The Fraunhofer Institute, a German state-backed research agency, defines the sovereignty of technology as the ability of a state “to provide the technologies it considers essential for the well-being, competitiveness and ability to act and to be able to develop or obtain from them other economic areas without unilateral structural dependence. “

Europe is currently relying on technologies that go beyond its borders, but the continent’s leaders want to change that.

“Strengthening Europe’s digital sovereignty is a key component of our digital strategy,” a spokesman for the European Commission, the European Union’s executive arm, told CNBC. “Europe can play a leading role on the world in terms of technology.”

At present, however, Europe is lagging behind in terms of crucial technological infrastructure, such as semiconductors and super-fast telecommunications networks.

Companies such as Cisco in the US and Huawei in China have built the Internet-based sanitation facilities for Europe’s 700 million people. The chips come largely from manufacturers, including Nvidia, Qualcomm and Intel in the US, Foxconn in China, Samsung in South Korea or TSMC in Taiwan, which China considers a separatist province. Then there are the internet platforms in the US and China – think of Google, Facebook, Instagram and TikTok – which have hundreds of millions of European users sharing their personal data with companies on a phenomenal scale.

“Nations have become concerned that technology is allowing foreign powers to dominate them in all sorts of ways,” Abishur Prakash, a geopolitical specialist at the Center for Future Innovation, a Toronto-based consulting firm, told CNBC. “Because of this, governments are looking at technology through a new lens.”

Rising tensions

The ongoing geopolitical tensions between the US and China have not gone unnoticed by European leaders.

In recent years, the United States has fought a battle against Huawei, one of China’s most popular technology companies, urging other countries around the world to boycott it. The US has accused the Shenzhen-based company of building back equipment that could be exploited by the Chinese Communist Party for espionage purposes. Huawei has repeatedly denied the allegations.

Under the Trump administration, Washington blacklisted dozens of other Chinese technology companies last year, including drone maker DJI. Meanwhile, Beijing has blocked US platforms such as Google, Facebook and Twitter for years.

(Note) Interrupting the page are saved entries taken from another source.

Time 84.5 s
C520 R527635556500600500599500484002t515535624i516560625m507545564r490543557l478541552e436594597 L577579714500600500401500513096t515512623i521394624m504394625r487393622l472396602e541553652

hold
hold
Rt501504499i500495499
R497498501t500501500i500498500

“In the face of growing tensions between the United States and China, Europe will not be a simple person to participate in, let alone a battlefield,” European Union Internal Market Commissioner Thierry Breton said in a speech last July. “It is time to take our destiny into our own hands. This also means identifying and investing in the digital technologies that will underpin our sovereignty and our industrial future.”

Technical analyst Benedict Evans, a former partner at venture firm Andreessen Horrowitz, told CNBC that technological sovereignty over China and the West is interesting and important. “Your supply chain is in an unfriendly country and both sides are worried about that,” he said. “The differences between the US, the UK and the EU seem to me to be nothing more than populist hand shakes.”

Big investment

Since Breton’s speech, Europe has announced plans to invest billions of euros in technologies ranging from semiconductor chips to new telecommunications infrastructure, with the view that these technologies can help facilitate developments in other countries, such as artificial intelligence and autonomous cars.

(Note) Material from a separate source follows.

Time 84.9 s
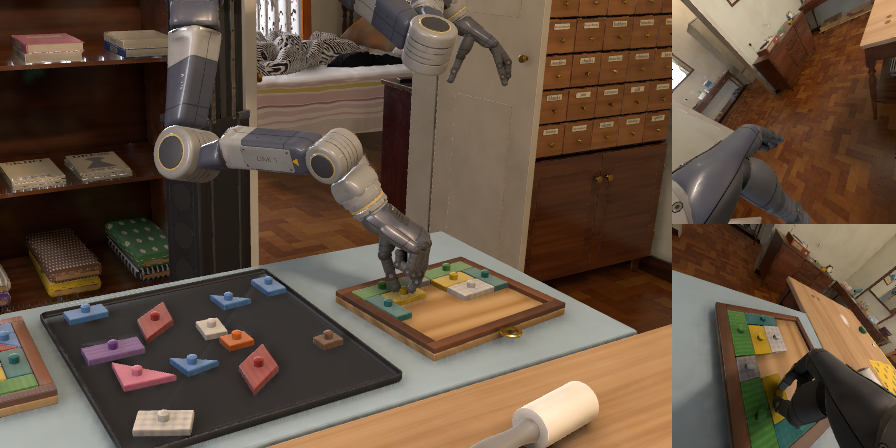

“Europe’s digital sovereignty is based on three pillars: computing power, European control over their data and secure connectivity,” said a European Commission spokesman. “To this end, Europe’s capacity to design and produce the world’s most powerful processors must be enhanced, innovative European clouds must be created to ensure data security, and governments, businesses and citizens must have access to broadband networks. high speed and safe. “

Chips are used to power cars, phones, high-performance computers, defense systems and AI, but Europe accounts for less than 10% of global production, although this is up from 6% five years ago. The European Commission wants to increase this figure to 20% and is exploring investing 20-30 billion euros ($ 24-36 billion) to make it happen.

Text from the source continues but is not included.